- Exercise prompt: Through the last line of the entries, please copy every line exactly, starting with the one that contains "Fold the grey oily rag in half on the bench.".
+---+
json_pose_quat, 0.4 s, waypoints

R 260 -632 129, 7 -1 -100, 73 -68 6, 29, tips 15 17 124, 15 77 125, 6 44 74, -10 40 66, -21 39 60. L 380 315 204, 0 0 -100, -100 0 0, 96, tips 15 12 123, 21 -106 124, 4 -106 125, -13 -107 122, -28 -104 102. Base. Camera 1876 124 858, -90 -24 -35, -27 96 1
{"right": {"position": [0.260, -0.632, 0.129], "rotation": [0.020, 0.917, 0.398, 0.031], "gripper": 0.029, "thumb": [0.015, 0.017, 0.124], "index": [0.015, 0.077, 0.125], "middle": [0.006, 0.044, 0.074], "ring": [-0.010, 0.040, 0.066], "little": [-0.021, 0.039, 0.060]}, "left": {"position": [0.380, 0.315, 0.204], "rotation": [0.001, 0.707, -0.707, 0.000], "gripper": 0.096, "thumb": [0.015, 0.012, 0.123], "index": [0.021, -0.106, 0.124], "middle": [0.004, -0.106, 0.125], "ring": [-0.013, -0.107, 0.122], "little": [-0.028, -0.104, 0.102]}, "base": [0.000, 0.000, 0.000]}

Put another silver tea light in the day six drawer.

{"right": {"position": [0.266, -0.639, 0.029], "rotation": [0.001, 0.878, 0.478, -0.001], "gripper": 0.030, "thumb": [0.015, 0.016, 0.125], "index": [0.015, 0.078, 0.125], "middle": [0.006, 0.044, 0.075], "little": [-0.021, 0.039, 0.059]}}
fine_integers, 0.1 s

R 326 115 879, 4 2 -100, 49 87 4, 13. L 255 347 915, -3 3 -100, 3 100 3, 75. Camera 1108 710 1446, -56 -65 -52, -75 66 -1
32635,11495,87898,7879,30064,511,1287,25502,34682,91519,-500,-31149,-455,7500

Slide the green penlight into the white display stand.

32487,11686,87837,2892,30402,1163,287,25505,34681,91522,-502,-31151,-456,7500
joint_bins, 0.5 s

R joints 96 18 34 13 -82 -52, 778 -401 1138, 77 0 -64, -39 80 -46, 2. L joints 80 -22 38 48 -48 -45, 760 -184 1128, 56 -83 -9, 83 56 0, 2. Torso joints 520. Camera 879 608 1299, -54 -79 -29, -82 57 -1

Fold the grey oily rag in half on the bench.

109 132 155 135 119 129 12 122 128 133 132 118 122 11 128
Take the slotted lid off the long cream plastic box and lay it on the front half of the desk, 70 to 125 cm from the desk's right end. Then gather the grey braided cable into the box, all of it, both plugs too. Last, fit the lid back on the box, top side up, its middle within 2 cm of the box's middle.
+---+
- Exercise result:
Fold the grey oily rag in half on the bench.

109 132 155 135 119 129 12 122 128 133 132 118 122 11 128
Take the slotted lid off the long cream plastic box and lay it on the front half of the desk, 70 to 125 cm from the desk's right end. Then gather the grey braided cable into the box, all of it, both plugs too. Last, fit the lid back on the box, top side up, its middle within 2 cm of the box's middle.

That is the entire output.